Also, do I need to write containerPort:80 in main pod? How to test connectivity and ensure ingress-egress works only for main pod to api, front pods?
I tried the lab from ckad prep course, it had 2 pods: secure-pod and web-pod. There was issue with connectivity, the solution was to create network policy and test using netcat from inside the web-pod's container:
k exec web-pod -it -- sh
nc -z -v -w 1 secure-service 80
connection open
UPDATE: ideally I want answers to these:
a clear explanation of the diff btw service and networkpolicy.
If both service and netpol exist - what is the order of evaluation that the traffic/request goes thru? It first goes thru netpol then service? Or vice versa?
if I want front and api pods to send/receive traffic to main - do I need separate services exposing front and api pods?
Network policies and services are two different and independent Kubernetes resources.
Service is:
An abstract way to expose an application running on a set of Pods as a network service.
Good explanation from the Kubernetes docs:
Kubernetes Pods are created and destroyed to match the state of your cluster. Pods are nonpermanent resources. If you use a Deployment to run your app, it can create and destroy Pods dynamically.
Each Pod gets its own IP address, however in a Deployment, the set of Pods running in one moment in time could be different from the set of Pods running that application a moment later.
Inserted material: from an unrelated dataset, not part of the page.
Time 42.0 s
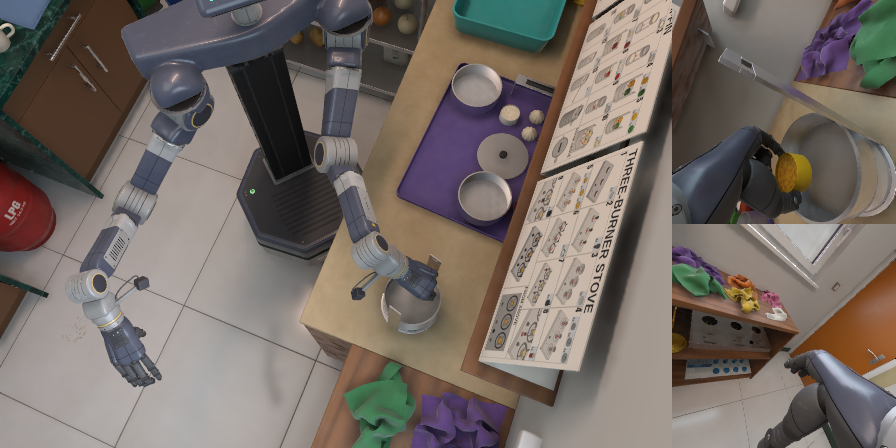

This leads to a problem: if some set of Pods (call them "backends") provides functionality to other Pods (call them "frontends") inside your cluster, how do the frontends find out and keep track of which IP address to connect to, so that the frontend can use the backend part of the workload?
Enter Services.
Also another good explanation in this answer.
For production you should use a workload resources instead of creating pods directly:
Pods are generally not created directly and are created using workload resources. See Working with Pods for more information on how Pods are used with workload resources.
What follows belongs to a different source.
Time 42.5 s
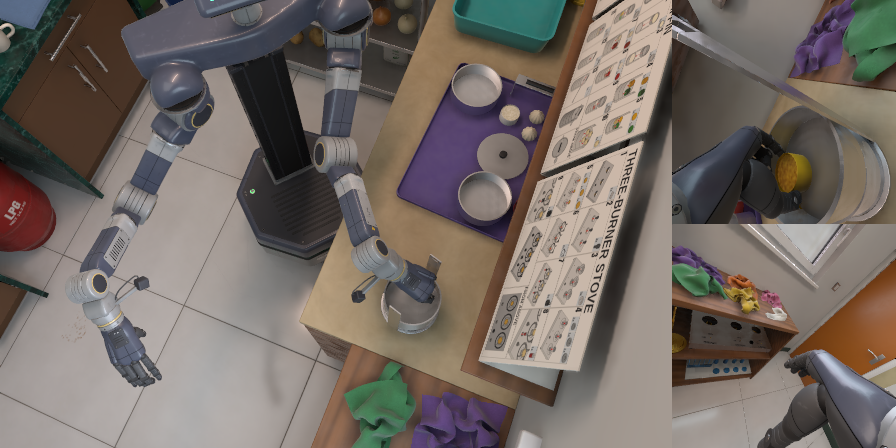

Here are some examples of workload resources that manage one or more Pods:
Deployment
StatefulSet
DaemonSet
And use services to make requests to your application.
Network policies are used to control traffic flow:
If you want to control traffic flow at the IP address or port level (OSI layer 3 or 4), then you might consider using Kubernetes NetworkPolicies for particular applications in your cluster.
Network policies target pods, not services (an abstraction). Check this answer and this one.
Regarding your examples - your network policy is correct (as I tested it below). The problem is that your cluster may not be compatible:
For Network Policies to take effect, your cluster needs to run a network plugin which also enforces them. Project Calico or Cilium are plugins that do so. This is not the default when creating a cluster!
Test on kubeadm cluster with Calico plugin -> I created similar pods as you did, but I changed container part:
spec:
containers:
- name: main
image: nginx
command: ["/bin/sh","-c"]
args: ["sed -i 's/listen .*/listen 8080;/g' /etc/nginx/conf.d/default.conf && exec nginx -g 'daemon off;'"]
ports:
- containerPort: 8080
So NGINX app is available at the 8080 port.
Let's check pods IP:
user#shell:~$ kubectl get pods -o wide
NAME READY STATUS RESTARTS AGE IP NODE NOMINATED NODE READINESS GATES
api 1/1 Running 0 48m 192.168.156.61 example-ubuntu-kubeadm-template-2 <none> <none>
front 1/1 Running 0 48m 192.168.156.56 example-ubuntu-kubeadm-template-2 <none> <none>
main 1/1 Running 0 48m 192.168.156.52 example-ubuntu-kubeadm-template-2 <none> <none>
Let's exec into running main pod and try to make request to the front pod:
root#main:/# curl 192.168.156.61:8080
<!DOCTYPE html>
...
<title>Welcome to nginx!</title>
It is working.
After applying your network policy:
user#shell:~$ kubectl apply -f main-to-front.yaml
networkpolicy.networking.k8s.io/front-end-policy created
user#shell:~$ kubectl exec -it main -- bash
root#main:/# curl 192.168.156.61:8080
...
Not working anymore, so it means that network policy is applied successfully.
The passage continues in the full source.